Upon completion of this project, I will be able to produce a time lapse map of movement of contaminants for a year following the spill on August 5th. I will be able to show any localized contamination along the river in wells and other water sources. Additionally I could provide information on pollutant evolution pathways: flowing in water or retained in sediments. Lastly, with all information obtained in this, I will be able to provide a remediation plan to the state of Utah to clean up the pollution and offer more scientific information to the public regarding the impact of this spill in Utah.
Investigating Anthropogenic Impacts on the Utah Lake-Jordan River Transition Zone Using a Multi-proxy Approach
This proposal describes a multidisciplinary study of the anthropogenic impacts on the geochemistry and physical characteristics of the wetlands and river at the Utah Lake—Jordan River transition zone in Utah Valley, Utah. The area has a distinct pre- and post-settlement land use history, and is experiencing rapid modern day urbanization. Therefore, the study location is uniquely situated to provide valuable record of changes in land use, nutrient enrichment, vegetation shifts, and river dynamics over time that can be used to inform current basin-scale planning and modeling efforts to prepare for a sustainable water future in the greater Salt Lake area.

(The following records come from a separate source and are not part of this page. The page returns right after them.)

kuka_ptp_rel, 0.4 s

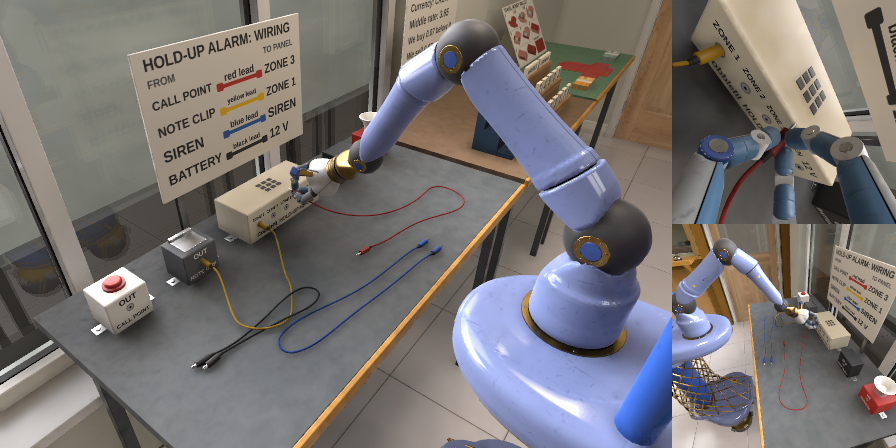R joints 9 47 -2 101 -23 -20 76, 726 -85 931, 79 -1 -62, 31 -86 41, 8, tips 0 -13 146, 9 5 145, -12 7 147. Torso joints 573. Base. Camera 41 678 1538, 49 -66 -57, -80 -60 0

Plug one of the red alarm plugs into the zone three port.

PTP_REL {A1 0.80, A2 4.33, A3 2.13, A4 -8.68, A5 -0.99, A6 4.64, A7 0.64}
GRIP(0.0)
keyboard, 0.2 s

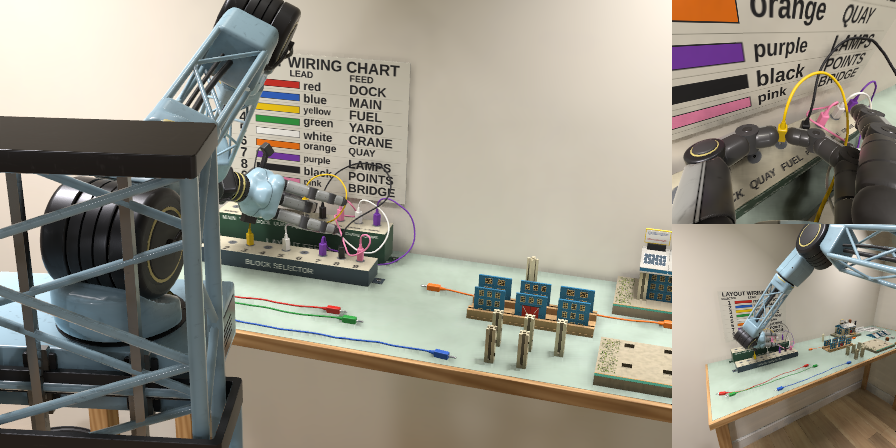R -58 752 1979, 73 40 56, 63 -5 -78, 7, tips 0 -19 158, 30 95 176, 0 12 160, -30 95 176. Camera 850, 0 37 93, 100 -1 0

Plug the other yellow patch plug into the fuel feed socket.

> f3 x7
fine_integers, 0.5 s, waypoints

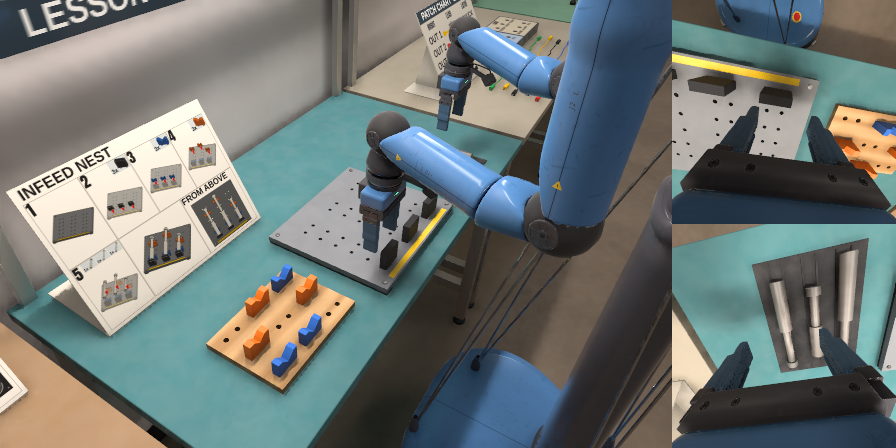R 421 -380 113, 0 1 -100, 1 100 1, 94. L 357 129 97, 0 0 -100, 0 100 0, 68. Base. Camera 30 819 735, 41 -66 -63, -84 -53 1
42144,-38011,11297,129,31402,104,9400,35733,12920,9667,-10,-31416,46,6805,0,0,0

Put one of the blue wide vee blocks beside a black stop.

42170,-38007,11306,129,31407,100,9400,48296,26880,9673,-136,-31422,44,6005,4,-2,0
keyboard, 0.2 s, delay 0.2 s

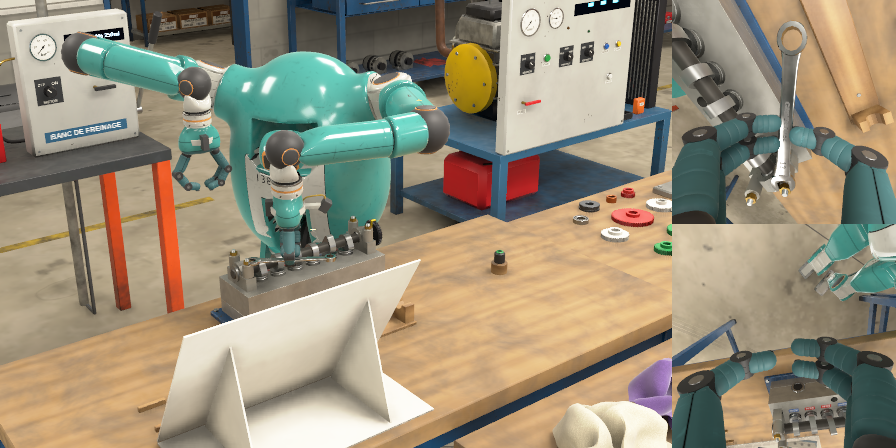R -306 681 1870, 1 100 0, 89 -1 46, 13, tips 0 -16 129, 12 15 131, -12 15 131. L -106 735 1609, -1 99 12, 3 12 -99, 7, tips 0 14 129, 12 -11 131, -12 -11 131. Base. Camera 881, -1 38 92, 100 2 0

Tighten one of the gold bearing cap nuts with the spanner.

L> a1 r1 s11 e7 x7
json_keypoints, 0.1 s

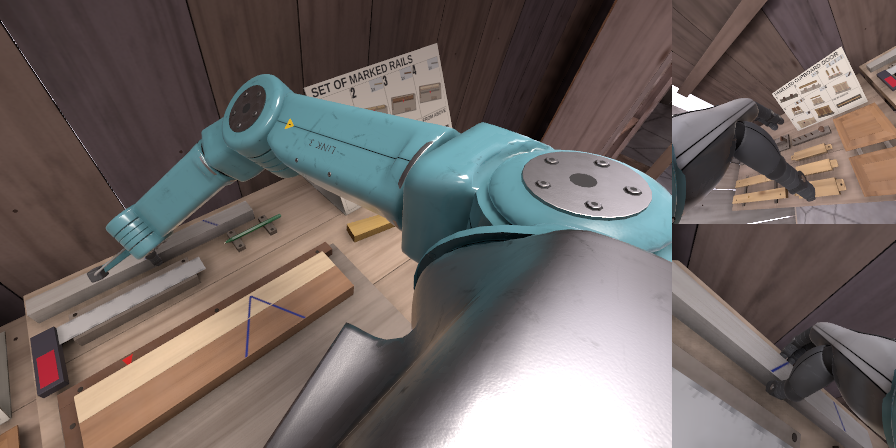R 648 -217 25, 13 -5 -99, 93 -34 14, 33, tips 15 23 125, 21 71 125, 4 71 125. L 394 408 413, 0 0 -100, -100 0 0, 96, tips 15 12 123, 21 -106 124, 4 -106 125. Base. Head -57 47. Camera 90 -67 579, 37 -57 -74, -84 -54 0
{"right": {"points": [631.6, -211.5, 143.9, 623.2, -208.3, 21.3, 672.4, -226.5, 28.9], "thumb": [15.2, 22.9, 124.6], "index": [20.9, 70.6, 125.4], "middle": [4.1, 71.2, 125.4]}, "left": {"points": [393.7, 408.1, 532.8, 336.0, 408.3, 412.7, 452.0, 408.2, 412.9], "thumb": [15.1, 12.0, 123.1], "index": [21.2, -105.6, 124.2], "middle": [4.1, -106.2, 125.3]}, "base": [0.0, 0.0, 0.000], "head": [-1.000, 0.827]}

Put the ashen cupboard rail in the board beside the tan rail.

We will use a multi-proxy approach to identify changes in both nutrient and trace element inputs and flow dynamics at the lake-river transition zone, which begins at the only outlet of Utah Lake and extends approximately two
river kilometers downstream. We will identify changes in carbon and nitrogen isotopic compositions and trace element abundances pre- and post-settlement, and we will use sediment distribution together with hydrological data to calculate changes in both channel form and flow. This data, combined with lead-210 and AMS radiocarbon dating, will enable us to establish the timing of aforementioned changes identified from the sediment cores. This will also provide background sedimentation rates against which to compare modern sediment yield data. These data not only evaluate the immediate questions concerning the magnitude and timing of historical change, but also provide information essential to understanding the impacts of those changes: How has the overall ecosystem been altered due to human activities, vegetation shifts, and river dynamics? Such data have the potential to transform the way in which we understand the long- and short-term human impacts on the water resources in the Great Salt Lake Basin. Furthermore, the outcome from this project will provide valuable insights for an integrated wetland-aquatic ecosystem management plan for Utah.